Zwei Drittel dieser Summe – so ermittelte der ADAC – werden heute schon vom Staat für andere Zwecke als den Straßenverkehr ausgegeben. Nicht einmal 17 Milliarden Euro stecken Kommunen. Länder und Bund ins Straßennetz, und nach dem Auslaufen des Konjunkturpakets 2 werden die Mittel zurückgefahren. Der Autofahrer wird dann noch mehr zur munter sprudelnden Geldquelle für die öffentlichen Haushalte.
Wer da noch eine Finanzierung der Infrastruktur durch die Nutzer fordert, der täuscht sich und andere. Das Deutsche Institut für Wirtschaftsforschung (DIW) fand in einer aktuellen Studie heraus, dass ein Personenwagen die Infrastrukturkosten zu 421 Prozent trägt, der deutsche Lkw dank Maut zu 210 Prozent, der ausländische Pkw-Fahrer über die Mineralölsteuer zu 195 Prozent und der ausländische Lkw-Fahrer über die Maut zu 154 Prozent.

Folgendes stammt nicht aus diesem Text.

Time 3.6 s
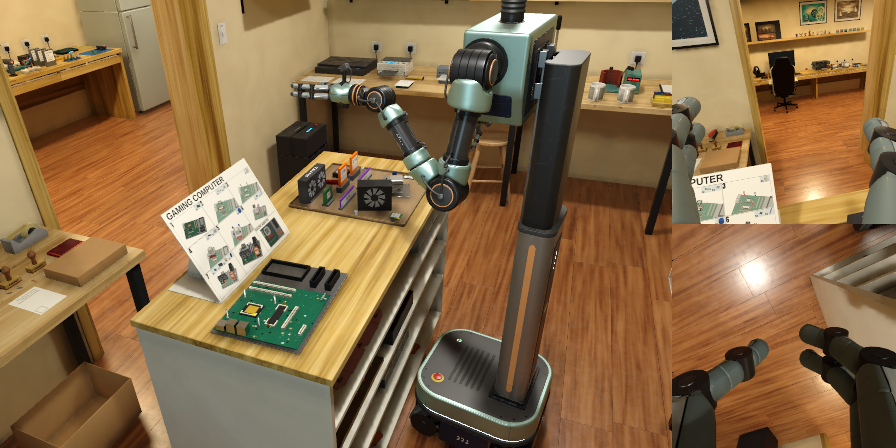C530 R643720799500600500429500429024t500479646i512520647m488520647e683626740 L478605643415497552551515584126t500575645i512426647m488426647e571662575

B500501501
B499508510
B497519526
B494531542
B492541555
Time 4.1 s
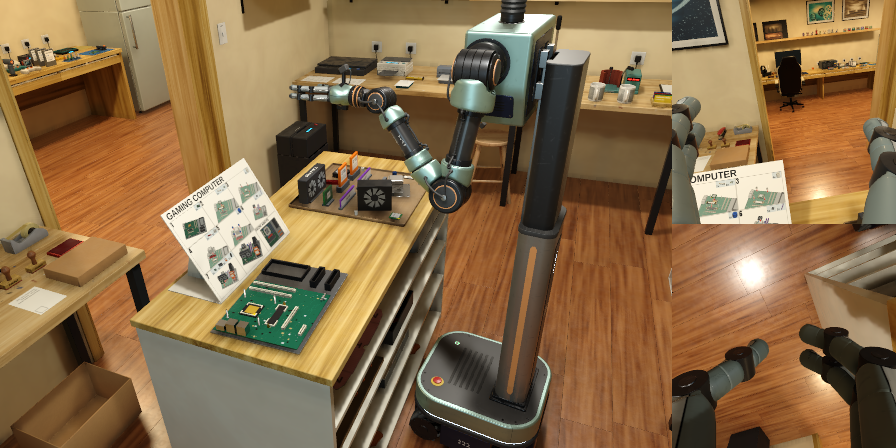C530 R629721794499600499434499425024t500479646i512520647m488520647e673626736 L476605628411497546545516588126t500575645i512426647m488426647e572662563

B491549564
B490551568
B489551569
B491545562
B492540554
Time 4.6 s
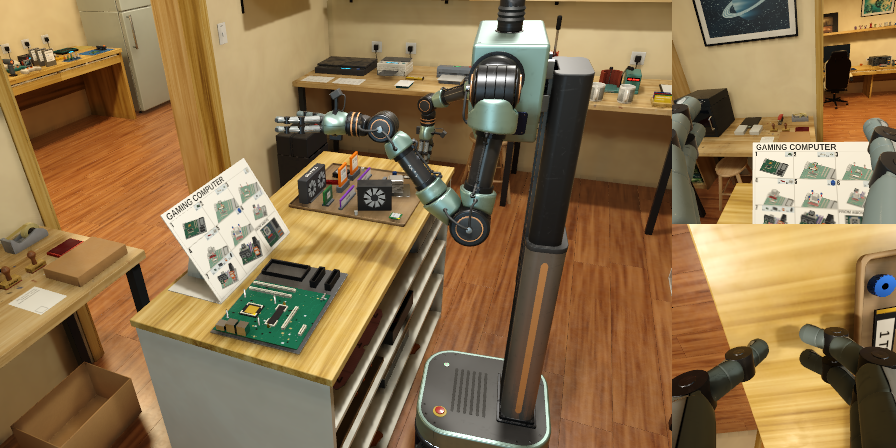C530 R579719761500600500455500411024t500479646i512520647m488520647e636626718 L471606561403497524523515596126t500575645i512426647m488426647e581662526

Trotz der Fakten gibt es noch immer Planer und Fundamentalisten, die sich angesichts dieser Margen nicht schämen, einen größeren Beitrag der Autofahrer zu fordern. Auch das Argument, die Ausländer müssten für unsere Straßen auch einen Obulus leisten, trifft also nicht. Selbst die zahlen mehr als benötigt an die deutsche Staatskasse.

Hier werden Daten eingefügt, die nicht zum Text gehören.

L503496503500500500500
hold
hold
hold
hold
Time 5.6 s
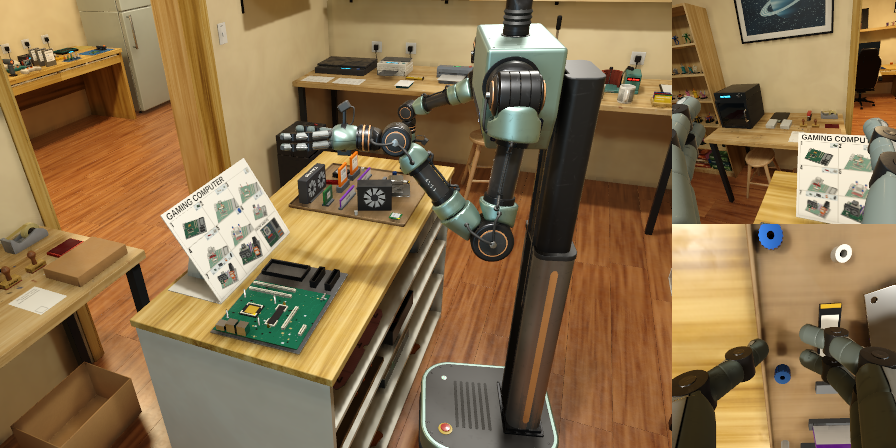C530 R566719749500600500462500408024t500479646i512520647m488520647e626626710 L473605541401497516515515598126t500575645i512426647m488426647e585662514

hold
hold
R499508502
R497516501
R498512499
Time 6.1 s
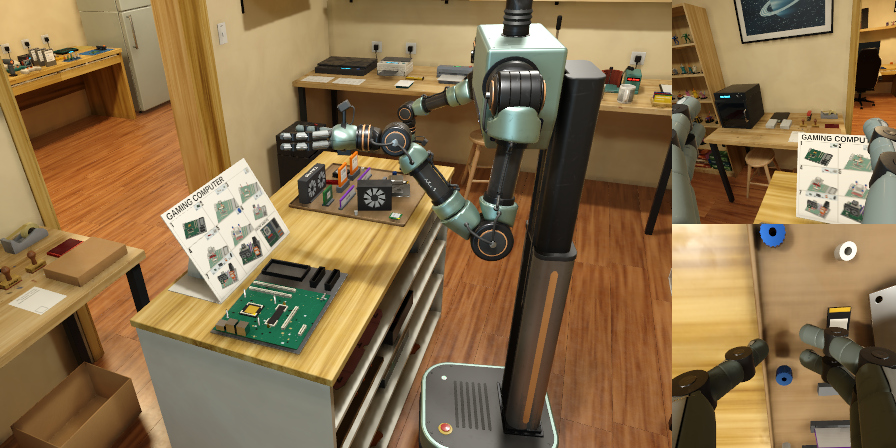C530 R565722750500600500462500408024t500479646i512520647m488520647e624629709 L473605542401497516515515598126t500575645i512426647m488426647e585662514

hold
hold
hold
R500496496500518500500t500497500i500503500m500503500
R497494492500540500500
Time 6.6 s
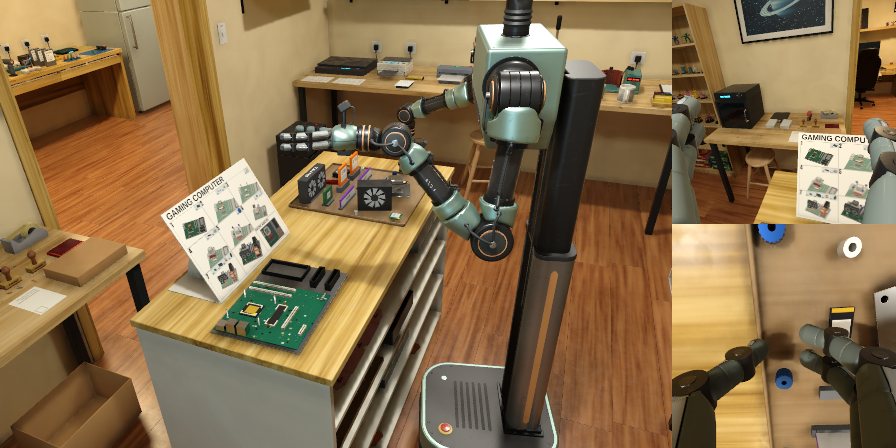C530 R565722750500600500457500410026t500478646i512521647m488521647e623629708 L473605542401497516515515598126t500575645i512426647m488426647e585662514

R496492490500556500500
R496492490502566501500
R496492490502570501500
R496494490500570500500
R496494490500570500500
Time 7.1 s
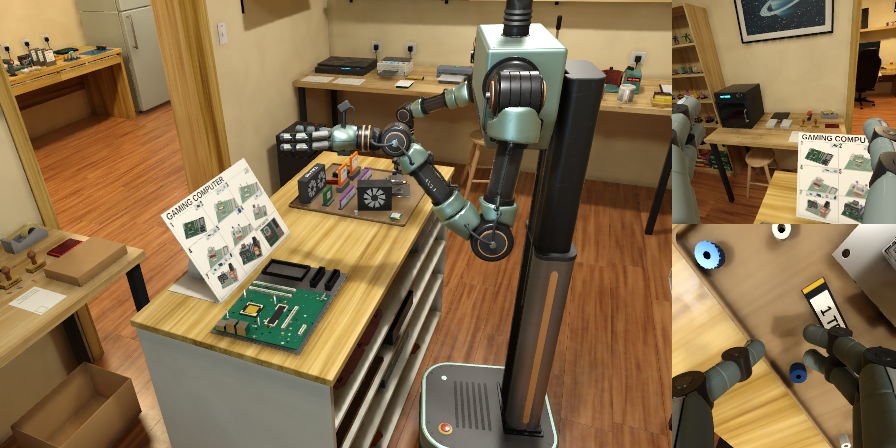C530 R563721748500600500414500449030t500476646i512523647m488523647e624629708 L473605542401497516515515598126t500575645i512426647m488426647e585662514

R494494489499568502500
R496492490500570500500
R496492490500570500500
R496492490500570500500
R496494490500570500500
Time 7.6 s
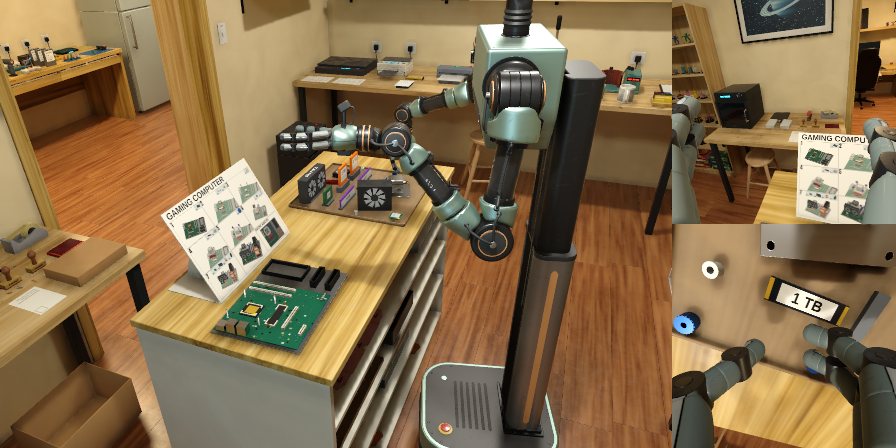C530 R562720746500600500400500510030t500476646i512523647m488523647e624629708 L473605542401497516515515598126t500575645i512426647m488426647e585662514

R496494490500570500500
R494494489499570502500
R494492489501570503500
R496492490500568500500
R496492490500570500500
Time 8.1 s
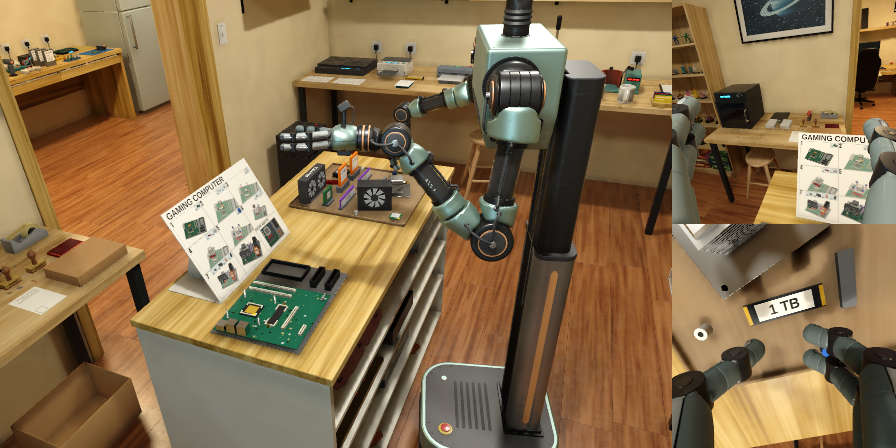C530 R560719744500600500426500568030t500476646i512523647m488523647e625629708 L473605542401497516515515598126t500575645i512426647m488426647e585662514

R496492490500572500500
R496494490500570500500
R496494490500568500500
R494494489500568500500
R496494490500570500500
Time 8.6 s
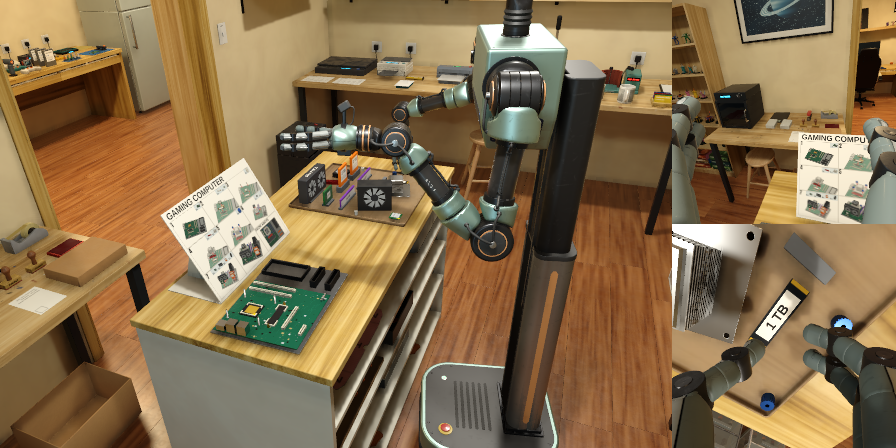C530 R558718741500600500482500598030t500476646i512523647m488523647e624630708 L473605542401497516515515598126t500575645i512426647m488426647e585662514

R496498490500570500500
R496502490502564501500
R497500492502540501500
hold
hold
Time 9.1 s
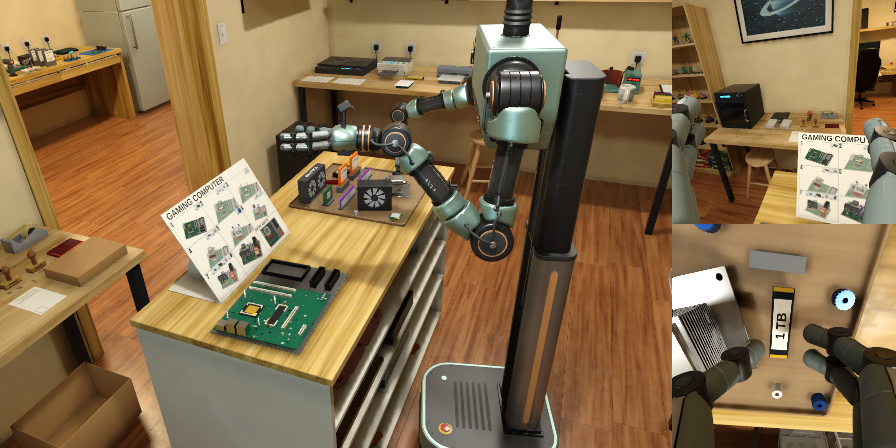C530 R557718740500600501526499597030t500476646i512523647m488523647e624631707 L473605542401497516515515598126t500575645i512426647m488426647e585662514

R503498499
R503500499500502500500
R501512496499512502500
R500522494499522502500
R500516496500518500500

Wenn es um die Verkehrssicherheit geht, sprechen viele mit gespaltener Zunge. Auf der einen Seite prangern sie die EU-Mitgliedsstaaten da, sie hätten das Ziel nicht erreicht, die Zahl der Verkehrstoten in der EU von 2001 bis 2010 zu halbieren. Auf der anderen Seite behaupten sie aber, eine Pkw-Maut für Autobahnen werde keinen Einfluss auf das Unfallgeschehen haben. Sie akzeptieren damit aber, dass wir den Verkehr von der der Autobahn – der sichersten Straße, die wir haben – mit Gebühren vertreiben. Der ADAC hat errechnet: „Würde nur jeder fünfte Autofahrer statt der Autobahn die Landstraße benutzen, wären jährlich 350 Verkehrstote und 13 000 Verletzte zusätzlich zu beklagen.“
Bei den vier Extra-Milliarden aus einer Pkw-Maut auf Autobahnen geht es also weder um das Heranschaffen von Investitionsmittel für Verkehrsinvestitionen oder um das Heranziehen ausländischer Fahrer oder gar um die Verkehrssicherheit. Es geht ums Geld, von dem zunächst einmal die Mautbetreiber rund ein Fünftel für den Betrieb des Systems kassieren würden. Heute ist eine Pkw-Maut also nichts anderes als eine Steuererhöhung, die Tote und Verletzte in Kauf nimmt.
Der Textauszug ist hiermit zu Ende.